Об осторожном использовании ночных видений
Бывают такие дивные сны, которые хочется пережить еще раз. Их пытаешься запомнить, вызывая в памяти по многу раз на дню. Иногда чудесные видения рождают полезные мысли. Вот вчера мне приснилось, как мой маленький сын вытягивает из черного пруда сверкающие звезды и бледную луну, вращая колесо прялки. Сегодня же я прикрепил такое колесо к носу лодки и без лишних усилий вытащил из реки очень большого сома. Но это бойкое чудовище едва не потопило мою лодку.
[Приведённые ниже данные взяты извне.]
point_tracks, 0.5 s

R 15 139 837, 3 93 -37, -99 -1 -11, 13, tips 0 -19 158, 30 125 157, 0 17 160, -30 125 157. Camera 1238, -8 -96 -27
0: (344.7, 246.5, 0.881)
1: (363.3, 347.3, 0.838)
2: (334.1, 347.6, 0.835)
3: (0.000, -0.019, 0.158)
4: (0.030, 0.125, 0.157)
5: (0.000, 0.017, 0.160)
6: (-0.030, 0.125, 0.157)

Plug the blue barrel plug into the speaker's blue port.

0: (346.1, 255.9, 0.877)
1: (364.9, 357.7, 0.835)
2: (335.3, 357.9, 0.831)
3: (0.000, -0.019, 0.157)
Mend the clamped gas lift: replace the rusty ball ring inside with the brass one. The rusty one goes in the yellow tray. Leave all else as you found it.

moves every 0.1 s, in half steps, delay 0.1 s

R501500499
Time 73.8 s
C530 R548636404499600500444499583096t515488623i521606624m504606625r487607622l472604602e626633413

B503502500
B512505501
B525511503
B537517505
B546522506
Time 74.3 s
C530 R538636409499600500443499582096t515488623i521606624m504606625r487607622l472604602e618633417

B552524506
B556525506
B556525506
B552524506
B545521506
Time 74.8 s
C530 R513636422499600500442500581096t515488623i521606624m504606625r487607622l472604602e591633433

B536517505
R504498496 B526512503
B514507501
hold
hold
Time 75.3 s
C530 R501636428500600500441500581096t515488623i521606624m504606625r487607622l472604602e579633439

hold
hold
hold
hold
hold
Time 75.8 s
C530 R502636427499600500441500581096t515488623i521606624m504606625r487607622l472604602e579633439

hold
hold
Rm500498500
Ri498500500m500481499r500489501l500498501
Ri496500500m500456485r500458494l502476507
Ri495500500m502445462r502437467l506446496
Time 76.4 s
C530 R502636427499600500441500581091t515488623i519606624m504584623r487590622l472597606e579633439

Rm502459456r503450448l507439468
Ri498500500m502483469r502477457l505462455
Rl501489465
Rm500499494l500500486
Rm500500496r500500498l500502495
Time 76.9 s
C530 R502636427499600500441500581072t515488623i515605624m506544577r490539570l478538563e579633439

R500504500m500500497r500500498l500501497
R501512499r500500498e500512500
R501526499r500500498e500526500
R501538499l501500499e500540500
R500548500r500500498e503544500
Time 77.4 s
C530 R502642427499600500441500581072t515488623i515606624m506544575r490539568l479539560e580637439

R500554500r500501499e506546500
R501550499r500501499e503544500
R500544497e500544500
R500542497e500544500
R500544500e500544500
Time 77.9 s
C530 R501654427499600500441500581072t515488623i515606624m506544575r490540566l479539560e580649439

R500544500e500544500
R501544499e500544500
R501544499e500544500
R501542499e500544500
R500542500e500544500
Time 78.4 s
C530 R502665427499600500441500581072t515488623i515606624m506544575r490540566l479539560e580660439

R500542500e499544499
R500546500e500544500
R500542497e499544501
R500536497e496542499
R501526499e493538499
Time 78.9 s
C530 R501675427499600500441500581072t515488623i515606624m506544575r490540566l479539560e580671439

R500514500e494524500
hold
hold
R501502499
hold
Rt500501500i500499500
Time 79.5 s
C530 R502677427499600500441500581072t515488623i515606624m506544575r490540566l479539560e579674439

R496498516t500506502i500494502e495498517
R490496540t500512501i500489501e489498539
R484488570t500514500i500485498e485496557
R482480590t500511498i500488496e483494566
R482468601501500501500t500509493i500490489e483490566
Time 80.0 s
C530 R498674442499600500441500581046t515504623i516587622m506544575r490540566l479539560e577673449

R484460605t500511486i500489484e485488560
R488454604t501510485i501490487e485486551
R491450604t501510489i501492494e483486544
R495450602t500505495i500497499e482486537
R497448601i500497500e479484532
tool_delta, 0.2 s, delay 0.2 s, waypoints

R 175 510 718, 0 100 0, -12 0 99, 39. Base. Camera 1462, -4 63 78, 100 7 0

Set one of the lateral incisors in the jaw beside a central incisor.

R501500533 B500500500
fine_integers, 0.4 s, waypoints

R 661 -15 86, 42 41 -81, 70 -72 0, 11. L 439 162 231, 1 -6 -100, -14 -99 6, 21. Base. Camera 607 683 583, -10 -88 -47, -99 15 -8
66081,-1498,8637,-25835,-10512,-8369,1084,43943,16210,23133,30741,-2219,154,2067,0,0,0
Жаль, мне пришлось отпустить его в Прегору. Знать бы, какие добрые духи навевают нам такие полезные сны.

О крестоносцах
Те, кто сжигают чужих идолов, сами желают ими стать. Но верховный бог велик и сумеет упорядочить мир по своему разумению.

Война и ремесленник
Когда хорошим ремесленником овладевает вдохновение, то даже ушибленная рабочая рука не станет помехой его самозабвенному труду. Лишь только смерть может оборвать его рвение к созиданию. И все равно такой ремесленник останется в памяти потомков. Но ремесленник может исчезнуть бесследно в том случае, если после него в пламени пожара ничего не останется.

О победе
Побеждает тот, у кого острый меч, крепкая броня и холодное сердце. В нашем мире есть три победы. Первую я видел, когда морозной осенью два оленя дрались на лесной опушке за право обладания оленухой до тех пор, пока один из них не отступил. Вторая – это когда я, приручив колесо, сумел уйти от преследователей, потому что моя лодка оказалась быстрее. И, наконец, третья, когда крестоносцы пришли к нам: сколько бы сембов они не перебили, сколько бы наших сел, кузниц, святилищ не пожгли, но Самбия будет существовать, покуда жив хоть один человек, говорящий на ее языке, поминающий своих предков и поклоняющийся ее богам.
_____________

На этом рассуждения Гониглиса обрываются.
Как вдруг посветлело вдали. Над лугом поползли призрачные тени облаков. И дождь прекратился. Издали, там, где море, подмигнуло мне солнце. Тогда я бросил на дуб прощальный взгляд, подтянул за спиной рюкзак и бодро зашагал по дороге к грибным местам. Там, решил я, согреюсь у костра и переоденусь в сухое.